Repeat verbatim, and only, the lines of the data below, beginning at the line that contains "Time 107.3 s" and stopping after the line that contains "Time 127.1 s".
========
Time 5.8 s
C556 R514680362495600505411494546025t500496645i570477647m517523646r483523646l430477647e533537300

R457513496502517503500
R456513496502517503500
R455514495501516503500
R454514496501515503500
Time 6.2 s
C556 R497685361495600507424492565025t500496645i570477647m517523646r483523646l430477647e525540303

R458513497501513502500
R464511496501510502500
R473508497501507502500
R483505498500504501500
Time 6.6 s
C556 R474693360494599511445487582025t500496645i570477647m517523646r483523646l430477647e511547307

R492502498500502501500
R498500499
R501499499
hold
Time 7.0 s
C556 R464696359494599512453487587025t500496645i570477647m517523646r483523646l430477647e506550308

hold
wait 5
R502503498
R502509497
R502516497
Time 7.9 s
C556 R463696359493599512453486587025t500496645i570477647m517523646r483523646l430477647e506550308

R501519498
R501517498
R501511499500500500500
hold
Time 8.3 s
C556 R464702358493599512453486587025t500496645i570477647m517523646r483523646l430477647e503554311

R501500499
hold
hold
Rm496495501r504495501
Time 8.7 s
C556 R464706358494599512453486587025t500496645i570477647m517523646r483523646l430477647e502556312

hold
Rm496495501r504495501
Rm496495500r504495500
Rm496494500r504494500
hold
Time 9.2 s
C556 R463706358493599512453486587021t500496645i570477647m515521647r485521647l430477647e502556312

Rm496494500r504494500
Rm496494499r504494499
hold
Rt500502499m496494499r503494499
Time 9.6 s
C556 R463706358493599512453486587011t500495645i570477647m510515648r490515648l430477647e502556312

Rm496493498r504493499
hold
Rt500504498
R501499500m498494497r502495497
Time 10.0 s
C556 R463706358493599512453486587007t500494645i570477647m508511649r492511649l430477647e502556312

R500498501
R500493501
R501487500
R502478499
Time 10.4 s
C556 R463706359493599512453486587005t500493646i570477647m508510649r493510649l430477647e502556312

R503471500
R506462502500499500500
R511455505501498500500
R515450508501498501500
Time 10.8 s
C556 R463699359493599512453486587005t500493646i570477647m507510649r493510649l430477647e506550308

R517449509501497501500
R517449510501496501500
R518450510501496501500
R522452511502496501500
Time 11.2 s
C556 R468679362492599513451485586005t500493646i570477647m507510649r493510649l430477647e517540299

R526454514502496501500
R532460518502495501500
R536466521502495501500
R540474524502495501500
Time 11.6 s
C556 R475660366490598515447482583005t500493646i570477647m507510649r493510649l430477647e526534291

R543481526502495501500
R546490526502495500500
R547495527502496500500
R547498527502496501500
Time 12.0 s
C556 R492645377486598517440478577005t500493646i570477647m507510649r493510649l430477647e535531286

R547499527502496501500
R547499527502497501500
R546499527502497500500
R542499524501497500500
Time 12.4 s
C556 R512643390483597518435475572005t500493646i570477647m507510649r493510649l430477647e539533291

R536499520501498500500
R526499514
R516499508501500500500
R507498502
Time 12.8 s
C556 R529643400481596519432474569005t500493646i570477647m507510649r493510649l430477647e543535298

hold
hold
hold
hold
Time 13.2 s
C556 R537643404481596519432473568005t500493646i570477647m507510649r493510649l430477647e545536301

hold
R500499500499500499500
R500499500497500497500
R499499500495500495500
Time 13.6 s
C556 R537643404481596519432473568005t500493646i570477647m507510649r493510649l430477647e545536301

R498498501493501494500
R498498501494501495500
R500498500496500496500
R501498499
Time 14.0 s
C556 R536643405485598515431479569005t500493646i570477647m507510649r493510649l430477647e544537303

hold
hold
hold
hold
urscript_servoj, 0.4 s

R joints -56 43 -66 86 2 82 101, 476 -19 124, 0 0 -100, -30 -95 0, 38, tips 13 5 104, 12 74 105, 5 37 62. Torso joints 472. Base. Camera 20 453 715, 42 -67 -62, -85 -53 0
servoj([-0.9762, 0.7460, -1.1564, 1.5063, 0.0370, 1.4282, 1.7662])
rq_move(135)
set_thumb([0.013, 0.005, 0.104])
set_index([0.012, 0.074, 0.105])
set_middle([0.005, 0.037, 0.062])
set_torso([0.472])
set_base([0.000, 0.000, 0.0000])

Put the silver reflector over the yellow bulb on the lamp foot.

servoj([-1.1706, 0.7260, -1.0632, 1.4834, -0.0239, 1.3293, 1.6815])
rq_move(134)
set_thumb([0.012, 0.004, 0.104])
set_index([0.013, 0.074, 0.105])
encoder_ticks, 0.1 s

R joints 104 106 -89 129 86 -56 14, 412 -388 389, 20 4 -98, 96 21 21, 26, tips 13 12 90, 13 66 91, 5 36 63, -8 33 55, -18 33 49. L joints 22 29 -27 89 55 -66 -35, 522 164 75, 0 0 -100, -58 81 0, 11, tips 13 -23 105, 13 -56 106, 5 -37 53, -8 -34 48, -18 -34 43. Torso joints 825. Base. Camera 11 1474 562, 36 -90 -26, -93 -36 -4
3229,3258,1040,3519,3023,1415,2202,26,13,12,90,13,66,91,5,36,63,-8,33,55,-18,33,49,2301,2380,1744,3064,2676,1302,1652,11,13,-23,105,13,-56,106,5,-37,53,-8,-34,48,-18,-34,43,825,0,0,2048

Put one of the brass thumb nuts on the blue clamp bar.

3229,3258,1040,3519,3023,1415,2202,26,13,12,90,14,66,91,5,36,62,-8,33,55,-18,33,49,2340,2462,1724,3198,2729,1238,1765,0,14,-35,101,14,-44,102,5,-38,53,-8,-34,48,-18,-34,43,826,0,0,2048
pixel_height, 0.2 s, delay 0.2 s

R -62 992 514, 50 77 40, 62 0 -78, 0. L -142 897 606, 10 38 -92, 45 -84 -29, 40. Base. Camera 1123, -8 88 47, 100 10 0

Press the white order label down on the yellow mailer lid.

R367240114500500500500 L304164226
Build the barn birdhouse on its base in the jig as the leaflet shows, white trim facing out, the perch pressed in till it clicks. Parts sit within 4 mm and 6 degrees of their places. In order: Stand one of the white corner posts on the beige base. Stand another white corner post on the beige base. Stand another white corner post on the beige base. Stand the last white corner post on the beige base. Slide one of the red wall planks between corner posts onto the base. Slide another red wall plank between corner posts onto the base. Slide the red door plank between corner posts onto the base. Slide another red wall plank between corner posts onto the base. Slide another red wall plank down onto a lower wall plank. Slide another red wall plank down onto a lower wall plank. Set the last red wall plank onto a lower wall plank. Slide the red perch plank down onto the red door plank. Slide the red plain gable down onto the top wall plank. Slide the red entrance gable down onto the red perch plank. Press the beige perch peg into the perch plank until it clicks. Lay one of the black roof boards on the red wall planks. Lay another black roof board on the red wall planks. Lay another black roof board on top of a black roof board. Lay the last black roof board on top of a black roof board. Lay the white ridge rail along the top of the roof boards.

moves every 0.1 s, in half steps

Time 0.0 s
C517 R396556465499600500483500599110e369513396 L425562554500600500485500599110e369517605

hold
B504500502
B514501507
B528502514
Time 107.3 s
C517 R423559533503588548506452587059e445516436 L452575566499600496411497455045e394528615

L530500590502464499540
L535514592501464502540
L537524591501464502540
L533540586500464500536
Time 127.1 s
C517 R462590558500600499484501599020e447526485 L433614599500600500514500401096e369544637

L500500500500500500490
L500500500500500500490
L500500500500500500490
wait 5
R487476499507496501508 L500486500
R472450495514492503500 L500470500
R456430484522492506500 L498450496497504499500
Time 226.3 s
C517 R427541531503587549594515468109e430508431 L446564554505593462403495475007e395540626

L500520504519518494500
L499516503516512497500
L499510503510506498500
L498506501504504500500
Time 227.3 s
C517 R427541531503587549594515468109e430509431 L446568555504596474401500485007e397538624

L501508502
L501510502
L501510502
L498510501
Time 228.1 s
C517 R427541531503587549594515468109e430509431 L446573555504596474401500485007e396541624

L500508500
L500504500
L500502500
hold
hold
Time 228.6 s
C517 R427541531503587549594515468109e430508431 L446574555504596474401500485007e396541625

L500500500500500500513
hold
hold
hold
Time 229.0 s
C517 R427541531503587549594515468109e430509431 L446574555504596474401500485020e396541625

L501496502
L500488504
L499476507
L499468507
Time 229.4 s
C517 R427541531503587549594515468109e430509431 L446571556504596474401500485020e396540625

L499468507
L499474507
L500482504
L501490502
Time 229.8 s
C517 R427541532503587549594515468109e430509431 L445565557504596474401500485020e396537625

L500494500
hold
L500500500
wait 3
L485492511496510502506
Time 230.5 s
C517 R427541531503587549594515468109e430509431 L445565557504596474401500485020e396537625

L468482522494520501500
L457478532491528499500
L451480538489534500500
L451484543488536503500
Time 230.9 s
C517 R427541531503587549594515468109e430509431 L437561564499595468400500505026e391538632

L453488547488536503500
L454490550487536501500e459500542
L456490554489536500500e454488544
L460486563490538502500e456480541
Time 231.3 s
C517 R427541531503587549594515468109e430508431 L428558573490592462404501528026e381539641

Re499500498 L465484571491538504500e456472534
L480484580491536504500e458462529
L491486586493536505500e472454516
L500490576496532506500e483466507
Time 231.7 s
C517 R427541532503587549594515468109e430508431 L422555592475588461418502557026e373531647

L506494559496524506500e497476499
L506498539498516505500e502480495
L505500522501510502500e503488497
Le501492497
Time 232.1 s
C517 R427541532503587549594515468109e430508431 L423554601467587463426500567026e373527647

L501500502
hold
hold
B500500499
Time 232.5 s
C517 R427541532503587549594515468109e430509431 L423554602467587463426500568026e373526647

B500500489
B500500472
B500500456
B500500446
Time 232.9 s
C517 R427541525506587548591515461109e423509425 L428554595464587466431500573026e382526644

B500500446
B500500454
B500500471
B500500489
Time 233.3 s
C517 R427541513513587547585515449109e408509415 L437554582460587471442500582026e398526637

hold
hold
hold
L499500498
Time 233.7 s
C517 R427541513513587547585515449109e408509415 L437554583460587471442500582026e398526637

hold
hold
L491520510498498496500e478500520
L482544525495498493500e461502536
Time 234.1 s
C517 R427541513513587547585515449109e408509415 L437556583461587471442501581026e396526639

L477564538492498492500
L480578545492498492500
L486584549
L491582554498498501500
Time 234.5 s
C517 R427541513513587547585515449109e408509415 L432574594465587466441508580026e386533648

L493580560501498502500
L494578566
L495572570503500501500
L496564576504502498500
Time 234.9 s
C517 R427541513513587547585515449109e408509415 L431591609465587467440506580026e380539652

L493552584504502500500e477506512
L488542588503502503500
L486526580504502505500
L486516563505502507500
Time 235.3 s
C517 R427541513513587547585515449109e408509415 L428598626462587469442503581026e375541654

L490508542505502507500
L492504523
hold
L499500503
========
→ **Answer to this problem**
Time 107.3 s
C517 R423559533503588548506452587059e445516436 L452575566499600496411497455045e394528615

L530500590502464499540
L535514592501464502540
L537524591501464502540
L533540586500464500536
Time 127.1 s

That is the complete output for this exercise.